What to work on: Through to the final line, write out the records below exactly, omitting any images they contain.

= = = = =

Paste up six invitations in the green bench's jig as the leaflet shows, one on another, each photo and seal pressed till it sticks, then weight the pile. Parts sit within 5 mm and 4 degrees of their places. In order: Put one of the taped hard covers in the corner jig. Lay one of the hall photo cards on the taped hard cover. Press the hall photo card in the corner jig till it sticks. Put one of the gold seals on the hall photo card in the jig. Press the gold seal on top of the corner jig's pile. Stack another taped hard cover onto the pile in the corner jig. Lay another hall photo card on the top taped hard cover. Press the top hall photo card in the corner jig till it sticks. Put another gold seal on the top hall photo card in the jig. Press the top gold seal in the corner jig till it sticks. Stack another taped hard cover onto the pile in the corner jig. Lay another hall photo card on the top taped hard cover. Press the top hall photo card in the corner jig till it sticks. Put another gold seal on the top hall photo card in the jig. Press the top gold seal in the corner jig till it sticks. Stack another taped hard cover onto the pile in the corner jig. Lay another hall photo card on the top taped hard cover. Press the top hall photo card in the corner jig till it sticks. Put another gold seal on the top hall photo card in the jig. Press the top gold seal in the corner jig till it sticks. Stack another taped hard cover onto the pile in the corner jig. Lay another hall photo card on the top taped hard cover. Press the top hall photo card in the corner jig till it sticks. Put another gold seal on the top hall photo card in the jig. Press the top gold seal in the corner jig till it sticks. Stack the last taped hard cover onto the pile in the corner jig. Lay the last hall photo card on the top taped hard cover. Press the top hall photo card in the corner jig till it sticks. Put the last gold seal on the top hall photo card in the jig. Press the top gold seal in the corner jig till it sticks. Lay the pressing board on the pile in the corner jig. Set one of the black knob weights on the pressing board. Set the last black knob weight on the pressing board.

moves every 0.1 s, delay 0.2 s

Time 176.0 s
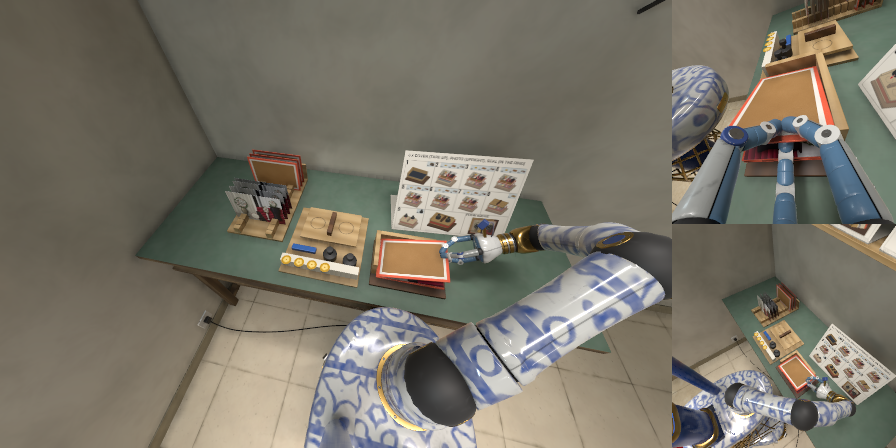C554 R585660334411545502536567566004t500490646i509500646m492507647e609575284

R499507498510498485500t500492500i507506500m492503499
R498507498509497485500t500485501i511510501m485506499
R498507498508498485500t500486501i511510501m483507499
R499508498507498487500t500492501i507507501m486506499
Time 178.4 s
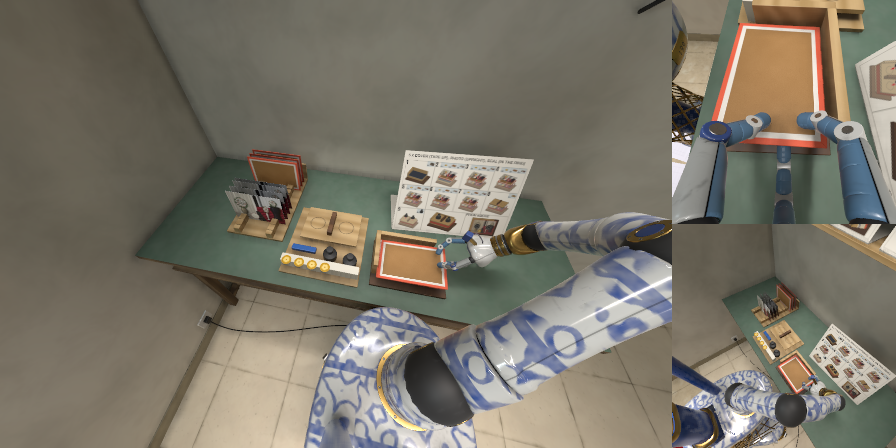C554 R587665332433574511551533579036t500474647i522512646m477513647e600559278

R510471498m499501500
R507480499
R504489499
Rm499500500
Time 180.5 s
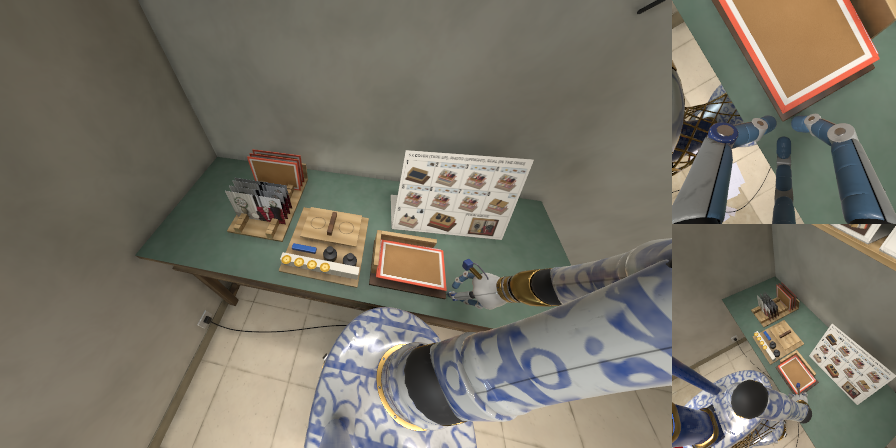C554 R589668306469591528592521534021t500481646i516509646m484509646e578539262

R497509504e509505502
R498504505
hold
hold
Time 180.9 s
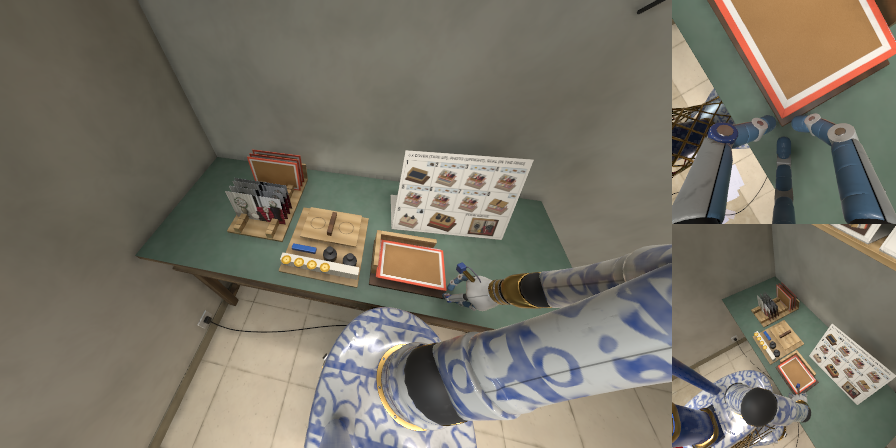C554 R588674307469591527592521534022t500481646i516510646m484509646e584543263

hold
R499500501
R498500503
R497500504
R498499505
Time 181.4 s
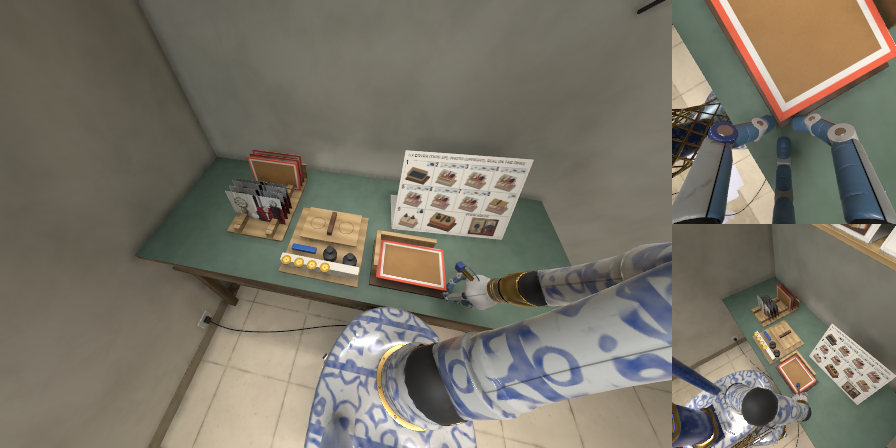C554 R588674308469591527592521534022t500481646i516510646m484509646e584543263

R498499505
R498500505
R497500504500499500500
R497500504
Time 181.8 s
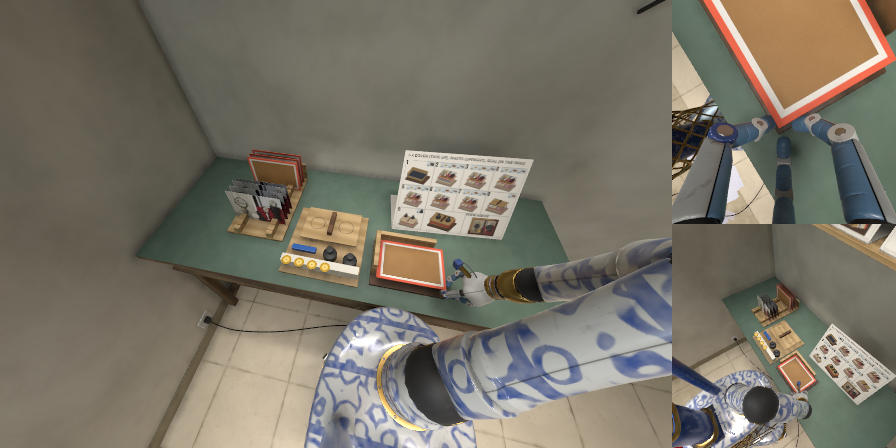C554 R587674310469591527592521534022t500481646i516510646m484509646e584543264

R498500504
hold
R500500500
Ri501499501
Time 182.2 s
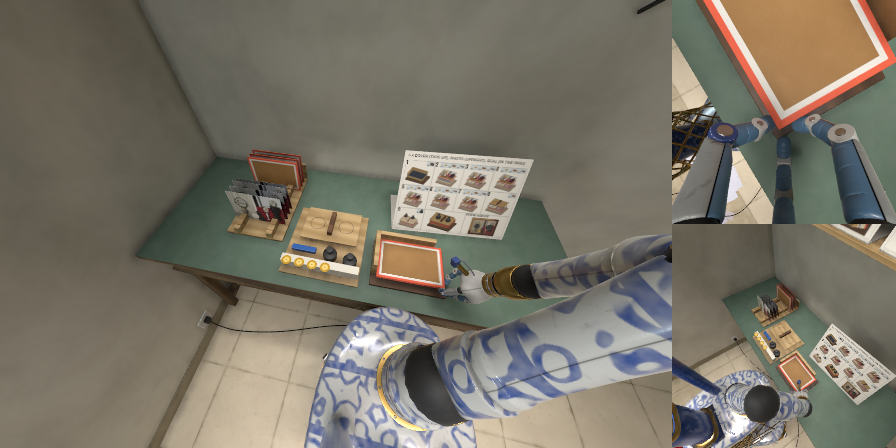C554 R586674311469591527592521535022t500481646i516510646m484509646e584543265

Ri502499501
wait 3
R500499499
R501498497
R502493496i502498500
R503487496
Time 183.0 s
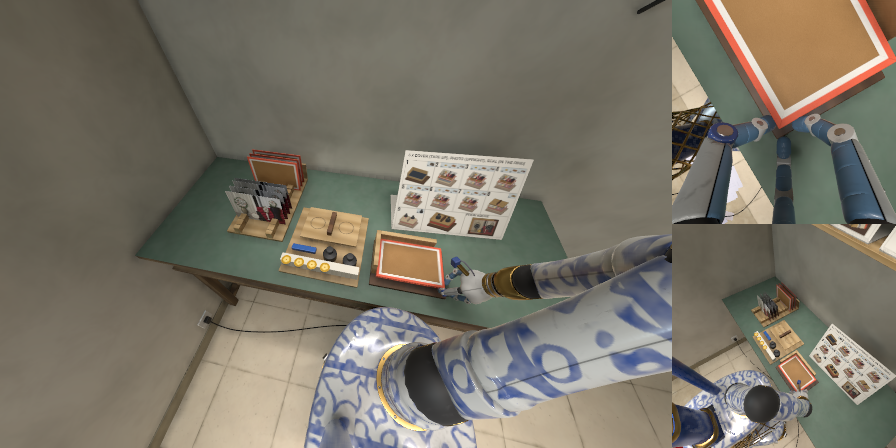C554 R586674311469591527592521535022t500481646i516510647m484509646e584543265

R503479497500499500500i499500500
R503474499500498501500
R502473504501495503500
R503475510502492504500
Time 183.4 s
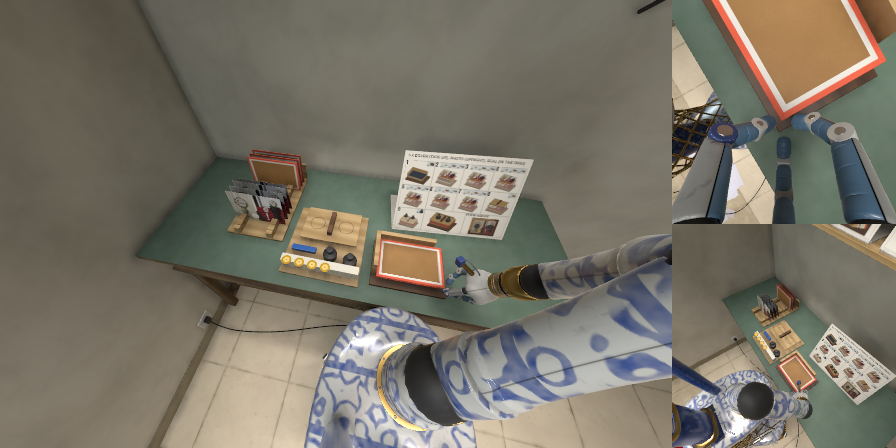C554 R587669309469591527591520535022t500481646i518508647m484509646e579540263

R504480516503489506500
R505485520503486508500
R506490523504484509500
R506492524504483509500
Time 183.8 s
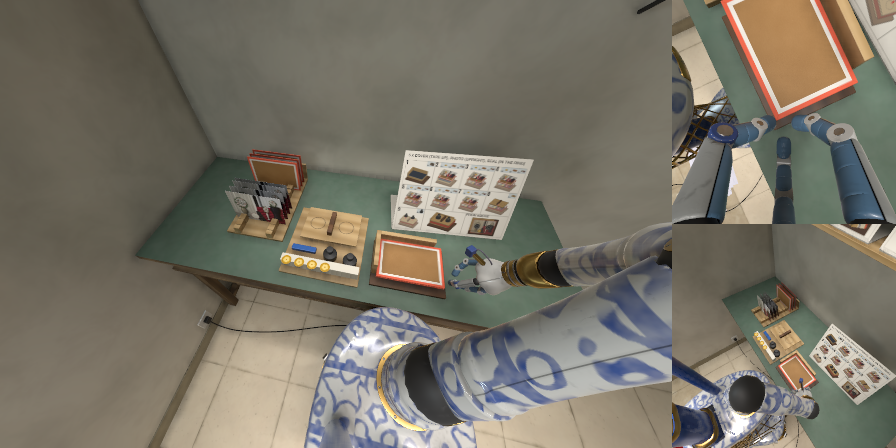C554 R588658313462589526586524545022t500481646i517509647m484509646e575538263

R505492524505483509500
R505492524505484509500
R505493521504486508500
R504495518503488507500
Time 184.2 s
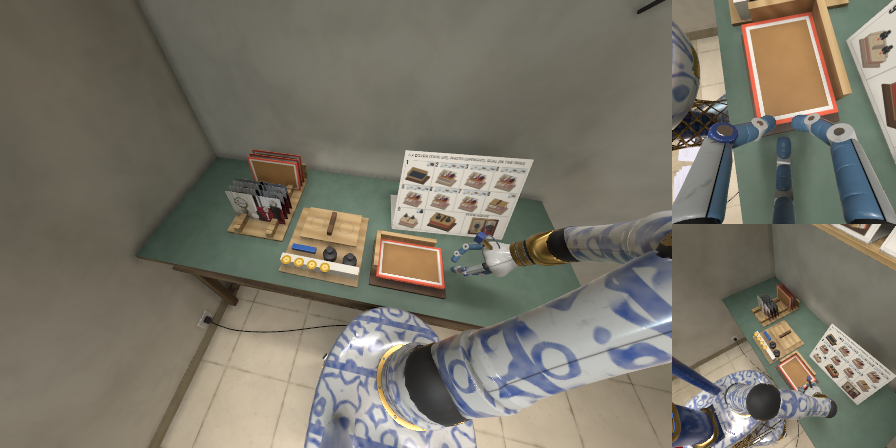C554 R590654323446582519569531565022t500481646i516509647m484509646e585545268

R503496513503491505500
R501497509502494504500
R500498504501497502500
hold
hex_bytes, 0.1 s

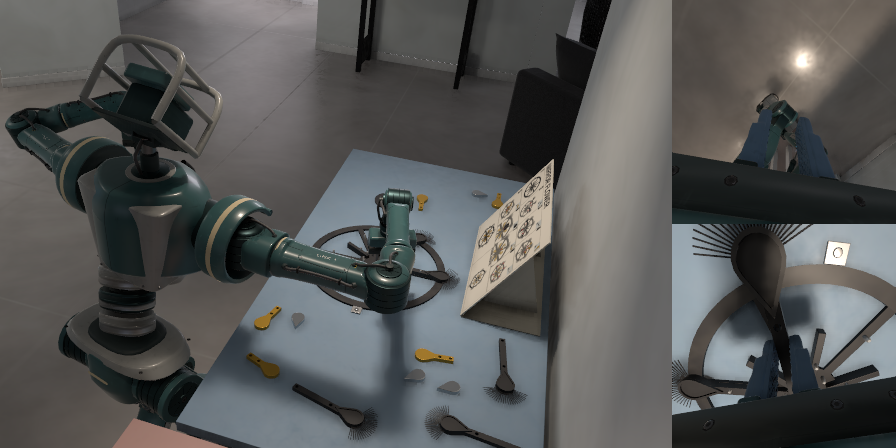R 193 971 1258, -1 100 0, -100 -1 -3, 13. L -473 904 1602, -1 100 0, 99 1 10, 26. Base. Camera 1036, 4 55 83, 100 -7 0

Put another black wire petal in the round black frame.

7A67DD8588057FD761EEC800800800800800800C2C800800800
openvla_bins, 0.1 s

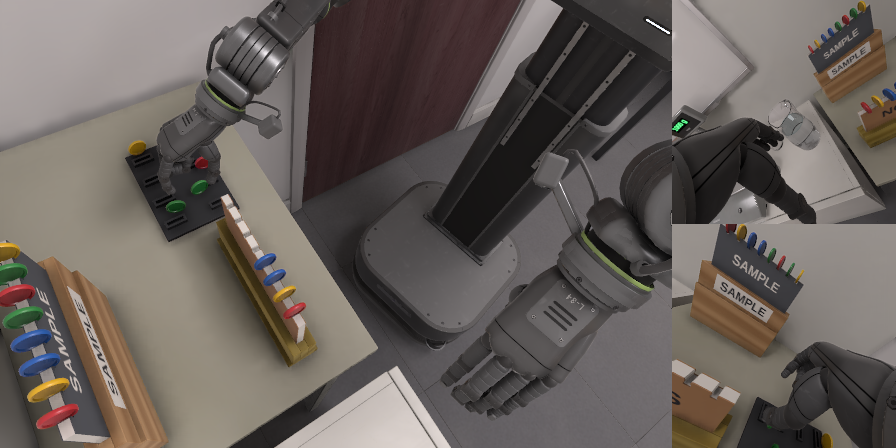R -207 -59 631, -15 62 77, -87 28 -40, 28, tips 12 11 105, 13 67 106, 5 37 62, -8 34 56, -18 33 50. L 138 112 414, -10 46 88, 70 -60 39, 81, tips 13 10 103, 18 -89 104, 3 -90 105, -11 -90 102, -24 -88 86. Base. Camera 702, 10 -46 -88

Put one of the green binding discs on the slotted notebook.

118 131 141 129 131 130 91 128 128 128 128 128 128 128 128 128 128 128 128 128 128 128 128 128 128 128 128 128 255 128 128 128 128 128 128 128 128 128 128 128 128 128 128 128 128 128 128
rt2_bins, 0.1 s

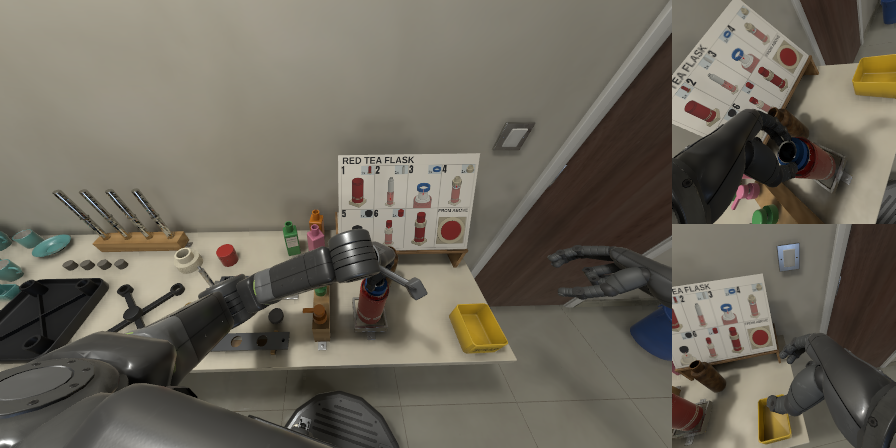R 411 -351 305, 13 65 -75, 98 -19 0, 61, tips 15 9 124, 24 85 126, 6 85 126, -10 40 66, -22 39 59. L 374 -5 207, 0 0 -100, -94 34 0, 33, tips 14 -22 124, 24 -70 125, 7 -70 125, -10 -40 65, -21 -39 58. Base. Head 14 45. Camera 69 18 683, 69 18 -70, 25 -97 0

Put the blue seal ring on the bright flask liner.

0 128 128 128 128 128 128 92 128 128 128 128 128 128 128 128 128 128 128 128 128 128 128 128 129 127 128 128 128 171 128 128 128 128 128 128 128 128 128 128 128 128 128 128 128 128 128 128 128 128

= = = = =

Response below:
Paste up six invitations in the green bench's jig as the leaflet shows, one on another, each photo and seal pressed till it sticks, then weight the pile. Parts sit within 5 mm and 4 degrees of their places. In order: Put one of the taped hard covers in the corner jig. Lay one of the hall photo cards on the taped hard cover. Press the hall photo card in the corner jig till it sticks. Put one of the gold seals on the hall photo card in the jig. Press the gold seal on top of the corner jig's pile. Stack another taped hard cover onto the pile in the corner jig. Lay another hall photo card on the top taped hard cover. Press the top hall photo card in the corner jig till it sticks. Put another gold seal on the top hall photo card in the jig. Press the top gold seal in the corner jig till it sticks. Stack another taped hard cover onto the pile in the corner jig. Lay another hall photo card on the top taped hard cover. Press the top hall photo card in the corner jig till it sticks. Put another gold seal on the top hall photo card in the jig. Press the top gold seal in the corner jig till it sticks. Stack another taped hard cover onto the pile in the corner jig. Lay another hall photo card on the top taped hard cover. Press the top hall photo card in the corner jig till it sticks. Put another gold seal on the top hall photo card in the jig. Press the top gold seal in the corner jig till it sticks. Stack another taped hard cover onto the pile in the corner jig. Lay another hall photo card on the top taped hard cover. Press the top hall photo card in the corner jig till it sticks. Put another gold seal on the top hall photo card in the jig. Press the top gold seal in the corner jig till it sticks. Stack the last taped hard cover onto the pile in the corner jig. Lay the last hall photo card on the top taped hard cover. Press the top hall photo card in the corner jig till it sticks. Put the last gold seal on the top hall photo card in the jig. Press the top gold seal in the corner jig till it sticks. Lay the pressing board on the pile in the corner jig. Set one of the black knob weights on the pressing board. Set the last black knob weight on the pressing board.

moves every 0.1 s, delay 0.2 s

Time 176.0 s
C554 R585660334411545502536567566004t500490646i509500646m492507647e609575284

R499507498510498485500t500492500i507506500m492503499
R498507498509497485500t500485501i511510501m485506499
R498507498508498485500t500486501i511510501m483507499
R499508498507498487500t500492501i507507501m486506499
Time 178.4 s
C554 R587665332433574511551533579036t500474647i522512646m477513647e600559278

R510471498m499501500
R507480499
R504489499
Rm499500500
Time 180.5 s
C554 R589668306469591528592521534021t500481646i516509646m484509646e578539262

R497509504e509505502
R498504505
hold
hold
Time 180.9 s
C554 R588674307469591527592521534022t500481646i516510646m484509646e584543263

hold
R499500501
R498500503
R497500504
R498499505
Time 181.4 s
C554 R588674308469591527592521534022t500481646i516510646m484509646e584543263

R498499505
R498500505
R497500504500499500500
R497500504
Time 181.8 s
C554 R587674310469591527592521534022t500481646i516510646m484509646e584543264

R498500504
hold
R500500500
Ri501499501
Time 182.2 s
C554 R586674311469591527592521535022t500481646i516510646m484509646e584543265

Ri502499501
wait 3
R500499499
R501498497
R502493496i502498500
R503487496
Time 183.0 s
C554 R586674311469591527592521535022t500481646i516510647m484509646e584543265

R503479497500499500500i499500500
R503474499500498501500
R502473504501495503500
R503475510502492504500
Time 183.4 s
C554 R587669309469591527591520535022t500481646i518508647m484509646e579540263

R504480516503489506500
R505485520503486508500
R506490523504484509500
R506492524504483509500
Time 183.8 s
C554 R588658313462589526586524545022t500481646i517509647m484509646e575538263

R505492524505483509500
R505492524505484509500
R505493521504486508500
R504495518503488507500
Time 184.2 s
C554 R590654323446582519569531565022t500481646i516509647m484509646e585545268

R503496513503491505500
R501497509502494504500
R500498504501497502500
hold
hex_bytes, 0.1 s

R 193 971 1258, -1 100 0, -100 -1 -3, 13. L -473 904 1602, -1 100 0, 99 1 10, 26. Base. Camera 1036, 4 55 83, 100 -7 0

Put another black wire petal in the round black frame.

7A67DD8588057FD761EEC800800800800800800C2C800800800
openvla_bins, 0.1 s

R -207 -59 631, -15 62 77, -87 28 -40, 28, tips 12 11 105, 13 67 106, 5 37 62, -8 34 56, -18 33 50. L 138 112 414, -10 46 88, 70 -60 39, 81, tips 13 10 103, 18 -89 104, 3 -90 105, -11 -90 102, -24 -88 86. Base. Camera 702, 10 -46 -88

Put one of the green binding discs on the slotted notebook.

118 131 141 129 131 130 91 128 128 128 128 128 128 128 128 128 128 128 128 128 128 128 128 128 128 128 128 128 255 128 128 128 128 128 128 128 128 128 128 128 128 128 128 128 128 128 128
rt2_bins, 0.1 s

R 411 -351 305, 13 65 -75, 98 -19 0, 61, tips 15 9 124, 24 85 126, 6 85 126, -10 40 66, -22 39 59. L 374 -5 207, 0 0 -100, -94 34 0, 33, tips 14 -22 124, 24 -70 125, 7 -70 125, -10 -40 65, -21 -39 58. Base. Head 14 45. Camera 69 18 683, 69 18 -70, 25 -97 0

Put the blue seal ring on the bright flask liner.

0 128 128 128 128 128 128 92 128 128 128 128 128 128 128 128 128 128 128 128 128 128 128 128 129 127 128 128 128 171 128 128 128 128 128 128 128 128 128 128 128 128 128 128 128 128 128 128 128 128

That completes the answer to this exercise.